The thing is, no one he talks to can really understand why it makes Kestenbaum so sad. They laugh off the question. What difference does it really make if we're all that there really is? Why does this question upset Kestenbaum so much? He never really explains what bother him, and other cannot really appreciate his angst.

I think that I understand what bothered him. But to me, what's sad about the whole story isn't that Kestenbaum is sad. The most upsetting aspect is the fact that he won't allow himself to ask the deeper question, and when he does, he rejects it out of hand.


To address his question, Kestenbaum turns to Melissa Franklin, his physics professor from Harvard, who he thinks will at least understand the question. After humoring him for a bit, Franklin starts to ask him some serious questions.
What exactly do you mean by being alone? Let's properly define the question here. You're talking about no intelligent life or no life at all? What if there's one crappy plant on another planet? How would you feel about that? What if advanced life like us is just a mathematical improbability, a total fluke?
Professor Franklin concluded, "And then you would say, OK, if that's the case, I have to believe in God. So that's what you're saying."

You would think that as a physicist - an empirical person trying to understand scientific truth, Kestenbaum would react seriously to this question. He would consider it and its implications, and actually wonder whether this was what's really bothering him. But no. He responds with a sad, actually pathetic argument.
David Kestenbaum
How many physicists do you know who believe in God?

Melissa Franklin
That's his answer? He's been pondering a question for months, literally walking around in a funk from a question, and as soon as a serious thinker proposes that what's really bothering him is a much deeper question of faith and creation, rather than addressing the question seriously, he scoffs at it.

His answer isn't even an answer, and is actually irrelevant to the question. What difference does it make how many physicists believe in God? Maybe they're all under the spell of some cult. What about those six? Are they crazy? Have they lost their mind. Is that how science works? You take a poll of commonly held beliefs, and ignore the actual facts entirely?

Moreover, what if they Professor Franklin only knows six god-believing physicists because that's the circle of colleagues she has created for herself? According to a HuffPost article I just found (pretty easily), a recent Pew Research Center survey, "found that the percentage of scientists that believe in some form of a deity or power was higher than you may think — 51 percent."

Kestenbaum's response immediately made me think of the very first of C.S. Lewis' Screwtape Letters, which is a brilliant treatise about human nature and the cause of sin. In his letter, he explains how the devil (i.e. the yetzer hara) works very hard not by arguing with us about the facts. Quite the opposite. His most effective strategy is avoiding argument.

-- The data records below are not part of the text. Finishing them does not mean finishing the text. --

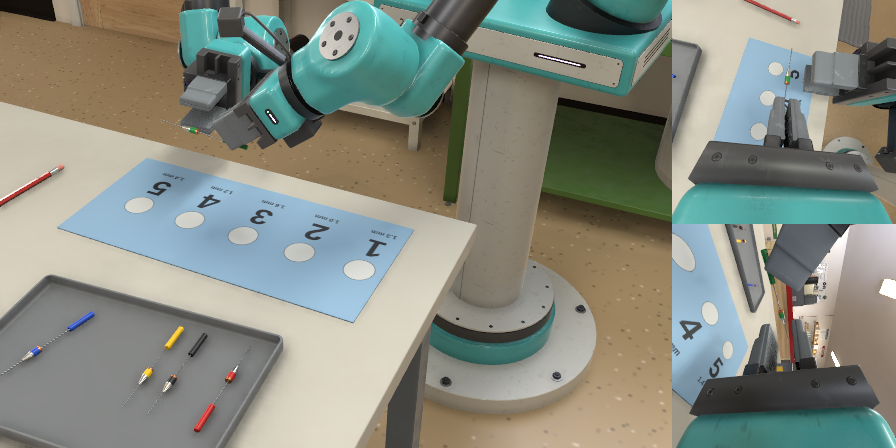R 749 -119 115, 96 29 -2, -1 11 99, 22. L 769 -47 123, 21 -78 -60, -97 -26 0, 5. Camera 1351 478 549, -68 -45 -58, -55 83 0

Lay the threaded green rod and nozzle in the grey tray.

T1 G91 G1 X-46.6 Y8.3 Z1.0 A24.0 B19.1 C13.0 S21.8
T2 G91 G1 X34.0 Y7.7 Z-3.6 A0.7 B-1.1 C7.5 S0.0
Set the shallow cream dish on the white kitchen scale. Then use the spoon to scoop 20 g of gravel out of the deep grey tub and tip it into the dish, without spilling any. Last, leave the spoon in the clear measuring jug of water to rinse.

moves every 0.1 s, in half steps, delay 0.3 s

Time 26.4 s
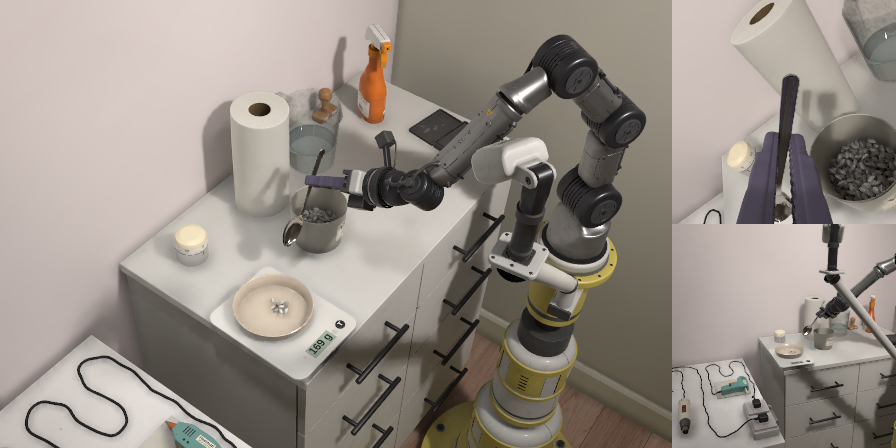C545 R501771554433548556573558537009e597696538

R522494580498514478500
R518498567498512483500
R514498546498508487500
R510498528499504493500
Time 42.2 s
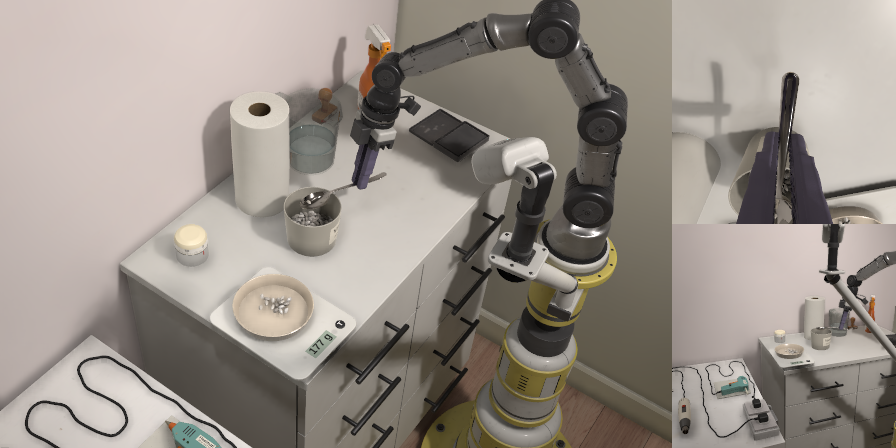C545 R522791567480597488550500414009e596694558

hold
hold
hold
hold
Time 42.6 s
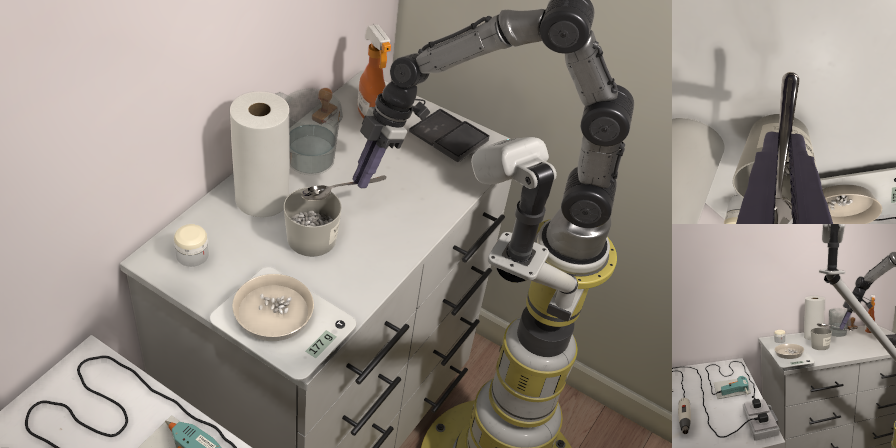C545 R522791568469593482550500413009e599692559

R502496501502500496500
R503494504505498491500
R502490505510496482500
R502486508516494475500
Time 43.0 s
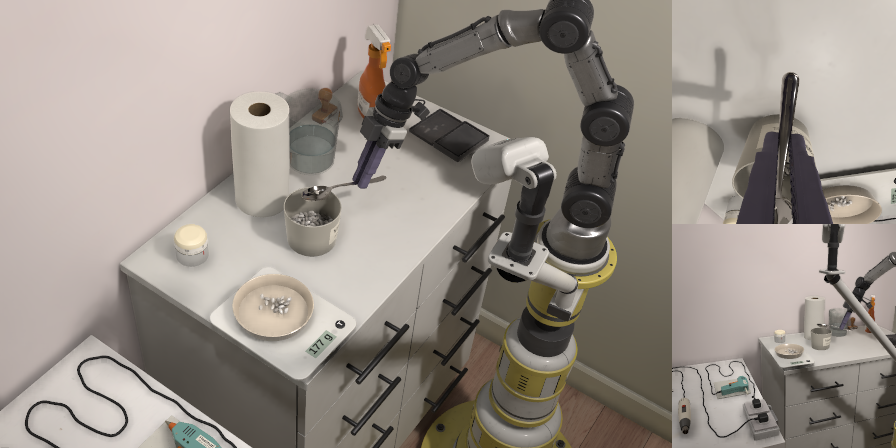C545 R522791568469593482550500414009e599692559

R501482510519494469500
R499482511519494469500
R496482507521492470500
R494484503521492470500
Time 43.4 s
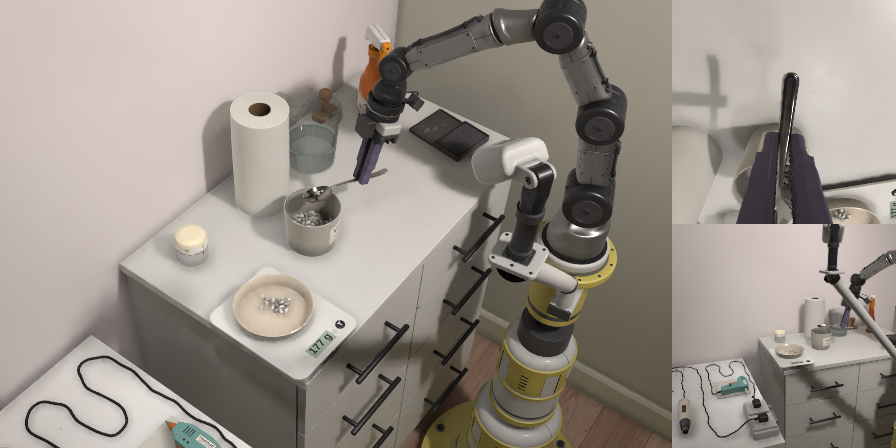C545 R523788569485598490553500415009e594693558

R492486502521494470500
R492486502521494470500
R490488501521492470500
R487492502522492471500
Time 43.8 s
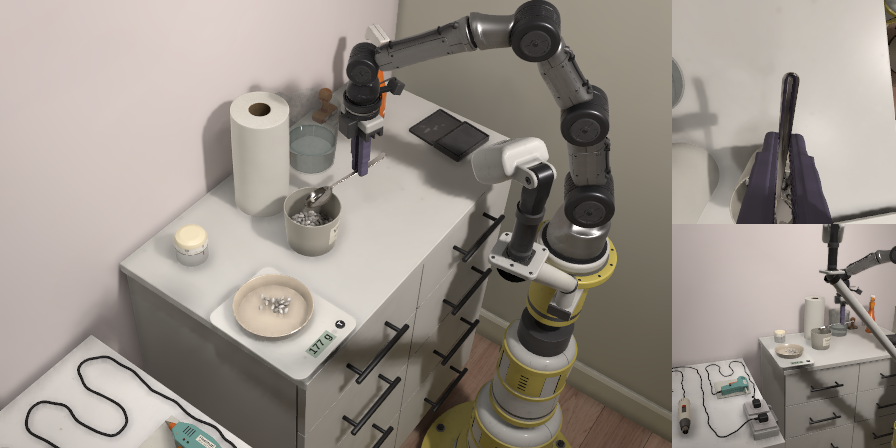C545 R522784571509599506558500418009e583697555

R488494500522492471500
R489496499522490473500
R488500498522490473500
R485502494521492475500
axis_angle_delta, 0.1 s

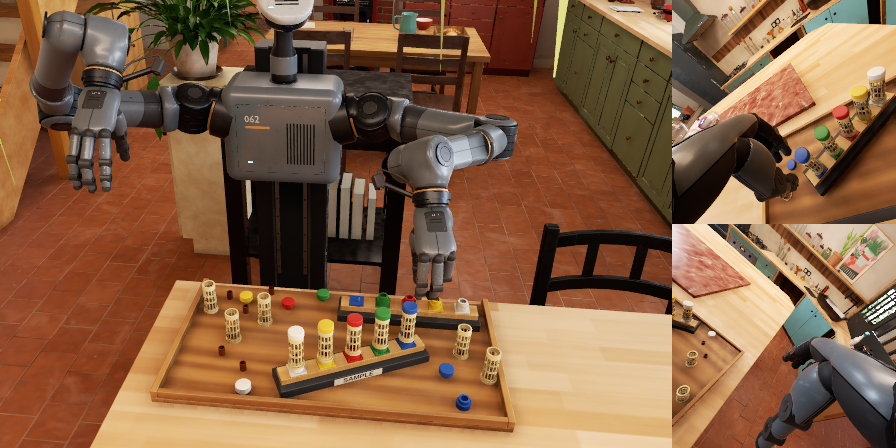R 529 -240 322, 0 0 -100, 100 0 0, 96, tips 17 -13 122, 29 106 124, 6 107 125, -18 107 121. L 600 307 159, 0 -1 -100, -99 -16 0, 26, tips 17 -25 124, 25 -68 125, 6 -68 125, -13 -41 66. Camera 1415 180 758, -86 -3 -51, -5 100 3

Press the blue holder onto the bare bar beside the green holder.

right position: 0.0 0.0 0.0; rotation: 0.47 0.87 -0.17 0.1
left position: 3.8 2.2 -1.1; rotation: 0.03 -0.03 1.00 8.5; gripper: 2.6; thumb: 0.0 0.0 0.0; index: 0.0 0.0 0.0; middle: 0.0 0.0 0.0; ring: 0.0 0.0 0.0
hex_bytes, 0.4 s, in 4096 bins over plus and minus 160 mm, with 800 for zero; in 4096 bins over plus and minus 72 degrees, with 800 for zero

That's exactly what Kestenbaum does. Confronted with an argument, he avoids and deflects. Rather than try and address a difficult and challenging question, he responds by scoffing at the possibility that he might actually believe in God. After all, he's a physicist! And they don't believe in God, do they?

In fact David, many of them do. And while you once were a physicist, you're not really a physicist anymore. You're a journalist. And in the NPR world that you inhabit, they really don't believe in God, and really would ridicule you if you in fact did.

The fact that you cannot in fact see this makes me quite sad.